Undetected plagiarism has profound consequences for scholarly communication. Subtle forms of misconduct compromise research integrity, propagate misleading findings, and distort the scientific record. Analyses of retracted publications show that plagiarized papers often continue to receive citations after retraction, sometimes at rates 2.5 times higher than articles removed for other reasons (ArXiv, 2025). Low similarity scores at the submission stage create a false sense of security, allowing papers containing structural, idea-based, or translation plagiarism to remain in circulation. This not only undermines individual studies but also affects subsequent research, policy decisions, and public trust in science.

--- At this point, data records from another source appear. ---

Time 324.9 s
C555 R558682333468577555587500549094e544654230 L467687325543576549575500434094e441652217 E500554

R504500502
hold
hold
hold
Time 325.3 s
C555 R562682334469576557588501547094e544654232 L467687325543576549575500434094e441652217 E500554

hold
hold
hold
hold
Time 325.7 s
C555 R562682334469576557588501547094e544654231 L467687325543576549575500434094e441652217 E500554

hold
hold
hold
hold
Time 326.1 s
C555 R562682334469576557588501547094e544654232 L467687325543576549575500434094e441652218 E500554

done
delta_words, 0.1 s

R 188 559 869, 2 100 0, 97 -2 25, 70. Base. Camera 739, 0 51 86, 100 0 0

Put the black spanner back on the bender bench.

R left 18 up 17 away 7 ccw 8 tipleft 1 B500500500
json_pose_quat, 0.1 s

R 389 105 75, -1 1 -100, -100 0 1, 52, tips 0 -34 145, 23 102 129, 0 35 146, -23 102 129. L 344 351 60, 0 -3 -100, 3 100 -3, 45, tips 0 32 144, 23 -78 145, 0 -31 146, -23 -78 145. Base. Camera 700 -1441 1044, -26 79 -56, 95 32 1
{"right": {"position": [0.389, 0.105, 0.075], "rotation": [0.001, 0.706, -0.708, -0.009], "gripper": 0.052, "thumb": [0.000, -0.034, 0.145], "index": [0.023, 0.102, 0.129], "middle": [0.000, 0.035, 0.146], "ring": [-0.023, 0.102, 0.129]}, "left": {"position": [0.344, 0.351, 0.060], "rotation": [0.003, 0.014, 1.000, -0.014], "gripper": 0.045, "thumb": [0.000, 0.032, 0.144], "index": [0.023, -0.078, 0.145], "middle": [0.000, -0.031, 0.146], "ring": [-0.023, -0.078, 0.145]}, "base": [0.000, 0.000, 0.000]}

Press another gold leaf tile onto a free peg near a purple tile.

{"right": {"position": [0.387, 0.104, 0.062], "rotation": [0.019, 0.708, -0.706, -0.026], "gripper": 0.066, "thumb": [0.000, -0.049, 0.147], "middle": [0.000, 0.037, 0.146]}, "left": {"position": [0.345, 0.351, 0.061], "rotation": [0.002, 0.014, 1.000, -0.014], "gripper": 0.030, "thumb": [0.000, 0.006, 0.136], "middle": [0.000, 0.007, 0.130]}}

Recommendations for Academic Practice

Ensuring genuine originality requires a multidimensional approach. Authors should maintain detailed documentation of research processes, including draft histories and the development of ideas, and provide attribution not only for direct quotations but also for methodological and structural inspiration. Reviewers and editors must combine automated similarity detection with manual evaluation, critically assessing argumentation, methodological originality, and the organization of content. The use of multiple detection tools, including translation and stylometric analysis, improves the likelihood of identifying subtle misconduct. Academic institutions should implement policies addressing structural, idea-based, and translation plagiarism while emphasizing training programs that stress originality in both content and structure. Recognizing and addressing hidden plagiarism is essential for maintaining academic credibility and fostering an environment of ethical research practices.

Conclusion

Hidden plagiarism represents a significant challenge in modern academia. Low similarity scores can mask substantial misconduct, including paraphrasing, structural replication, translation-based reuse, and self-plagiarism. Statistical evidence from tens of millions of submissions, analyses of COVID-19-related research, predatory journals, and retracted publications demonstrates that reliance on text similarity alone is insufficient. Upholding academic integrity requires comprehensive evaluation that integrates automated detection, manual review, and robust educational frameworks. True originality encompasses not only unique wording but also authentic intellectual contribution and methodological innovation. Identifying and mitigating hidden plagiarism is therefore critical to sustaining the credibility of scholarly communication.